Lessons in Data

Last week I experienced another great example of just how much careful data analysis matters in research. Anne Bernier and I began working on a new blog post for AidData on development assistance to Morocco, looking specifically at aid before and after sweeping domestic legal reforms in 2004 which granted greater rights and status to women. After I pulled information on aid commitments to Morocco over the last decade, I began examining the projects for noticeable changes between the years before the reforms and the years after–and specifically if anything about the “gender-related aid” changed after the reforms, indicating a response by donors.

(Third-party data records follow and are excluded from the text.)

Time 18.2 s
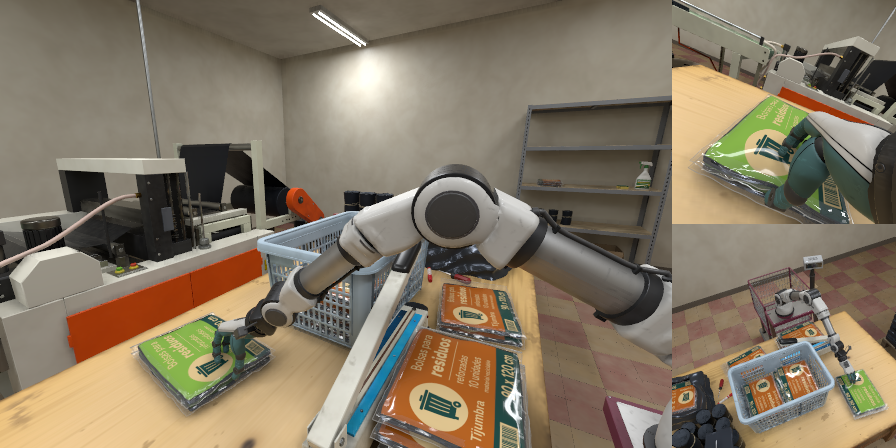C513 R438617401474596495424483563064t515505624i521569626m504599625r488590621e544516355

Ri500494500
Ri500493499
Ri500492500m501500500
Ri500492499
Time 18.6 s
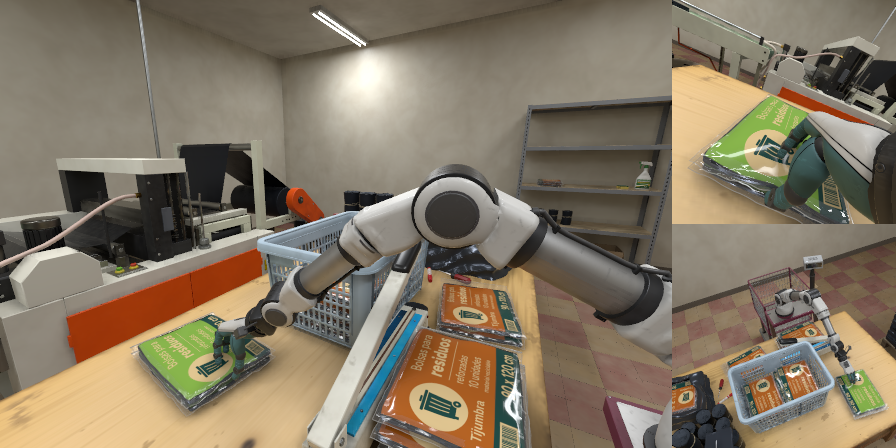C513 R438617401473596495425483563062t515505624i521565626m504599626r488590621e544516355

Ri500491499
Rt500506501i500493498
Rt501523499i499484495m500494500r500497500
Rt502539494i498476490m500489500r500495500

First, I tracked total amounts, and that told a story of increasing gender-related aid, both in number of projects and in dollar value of the commitments. However, when I looked at gender-related aid dollars each year as a percentage of total aid to Morocco, I found quite a different result.  The percentage fluctuated a bit but was generally around 1% both before and after 2004–meaning gender-related aid to Morocco didn’t increase relative to other types of aid given during those years. And, of course, to reconcile these two findings, I just needed to look at a third area: total aid to Morocco, which was increasing over these years–so simply the same percentage of a larger pie. From there Anne and I looked elsewhere, which you can read about in the actual blog (http://blog.aiddata.org/2010/08/aid-women-and-progress-in-morocco.html), and found some pretty interesting results!

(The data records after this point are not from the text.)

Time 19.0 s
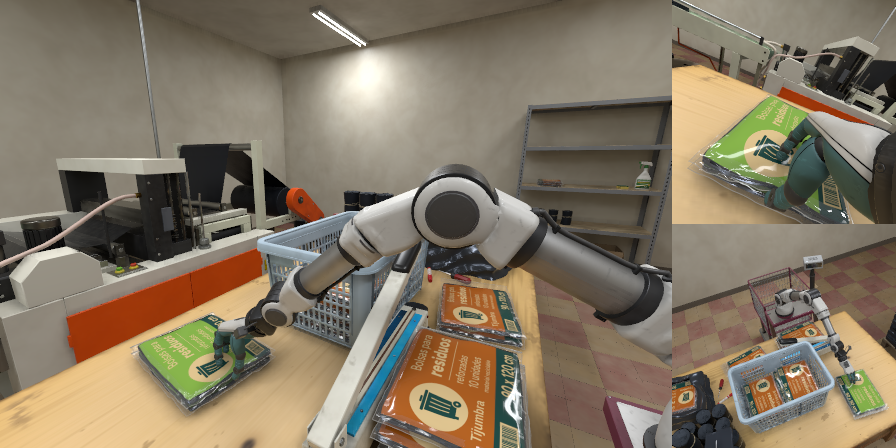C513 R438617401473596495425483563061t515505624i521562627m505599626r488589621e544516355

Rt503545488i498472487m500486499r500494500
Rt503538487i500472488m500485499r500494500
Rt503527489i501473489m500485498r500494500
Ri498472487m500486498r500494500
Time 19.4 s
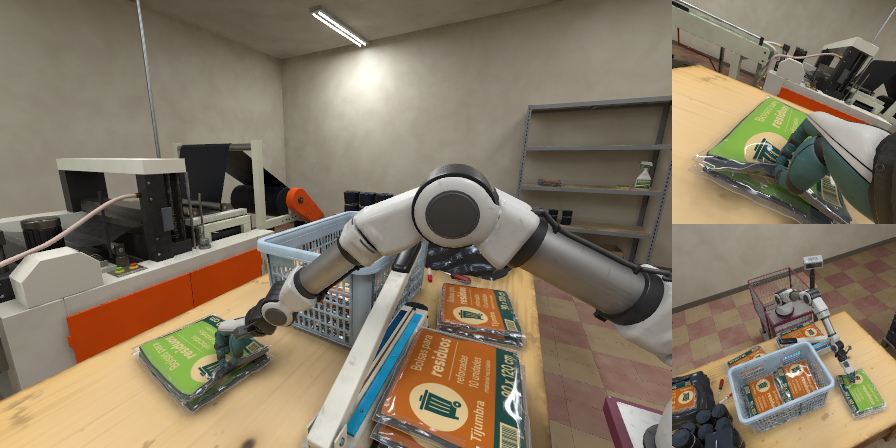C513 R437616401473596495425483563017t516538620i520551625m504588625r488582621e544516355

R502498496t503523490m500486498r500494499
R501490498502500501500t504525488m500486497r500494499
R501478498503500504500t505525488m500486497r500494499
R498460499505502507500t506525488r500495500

Well, there it is, my short and sweet lesson in learning from data!

Comments

  1. Sneha Raghavan says:

    Firstly, i read your blog entry and absolutely loved it. It must be so satisfying to see it up there and knowing that you created something out of nothing- or rather, that you figured out the limitations to the correlations between the moroccan reform and aid packages. Fascinating! Congratulations on all your hard work 🙂

    Secondly, i completely agree about the need to think analytically about numbers and not just take them for what they are. Quantative reasoning is perhaps meaningless without qualitative thought. What’s that quote about statistics being like a bikini? It shows a lot but still conceals the most important things. Something to that degree.